Example configuration

# Dry run on the first 25 themes
python code/scripts/generate_theme_editorial_suggestions.py

# Apply across the catalog with augmentation and min example commanders set to 5
python code/scripts/generate_theme_editorial_suggestions.py --apply --augment-synergies --min-examples 5

# Lint results
python code/scripts/lint_theme_editorial.py

Editorial output depends on current CSV data. Expect ordering or composition changes after upstream dataset refreshes—treat full-catalog regeneration as an operational task and review diffs carefully.

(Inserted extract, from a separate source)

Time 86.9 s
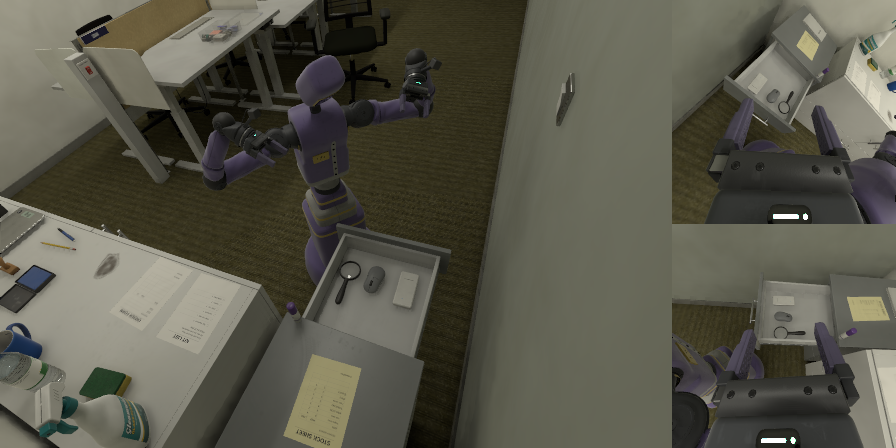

Duplicate suppression controls

code/scripts/synergy_promote_fill.py can rebalance example cards:

python code/scripts/synergy_promote_fill.py --fill-example-cards --common-card-threshold 0.18 --print-dup-metrics
  • --common-card-threshold: filters cards appearing in more than the specified fraction of themes (default 0.18).
  • Use metrics output to tune thresholds so staple utility cards stay in check without removing legitimate thematic cards.

Coverage metrics and KPIs

  • EDITORIAL_INCLUDE_FALLBACK_SUMMARY=1 embeds a description_fallback_summary block in the generated catalog (generic_total, generic_plain, generic_pct, etc.).
  • Regression tests use these metrics to ratchet down generic descriptions over time.
  • Historical trends are appended to config/themes/description_fallback_history.jsonl for analysis.

Description mapping overrides

Customize automatic descriptions without editing code:

  • Add config/themes/description_mapping.yml with entries:
    - triggers: ["sacrifice", "aristocrat"]
      description: "Leans on sacrifice loops and {SYNERGIES}."
    
  • The first matching trigger wins (case-insensitive substring search).
  • {SYNERGIES} expands to a short clause listing the top synergies when available, and disappears gracefully if not.
  • Internal defaults remain as fallbacks when the mapping file is absent.

Validation and schema tooling

Run validators to maintain catalog quality:

python code/scripts/validate_theme_catalog.py
python code/scripts/validate_theme_catalog.py --rebuild-pass
python code/scripts/validate_theme_catalog.py --schema
python code/scripts/validate_theme_catalog.py --yaml-schema
python code/scripts/validate_theme_catalog.py --strict-alias

Per-theme YAML files (under config/themes/catalog/) are tracked in source control. Keys such as metadata_info replace the legacy provenance; the validator treats missing migrations as warnings until the deprecation completes.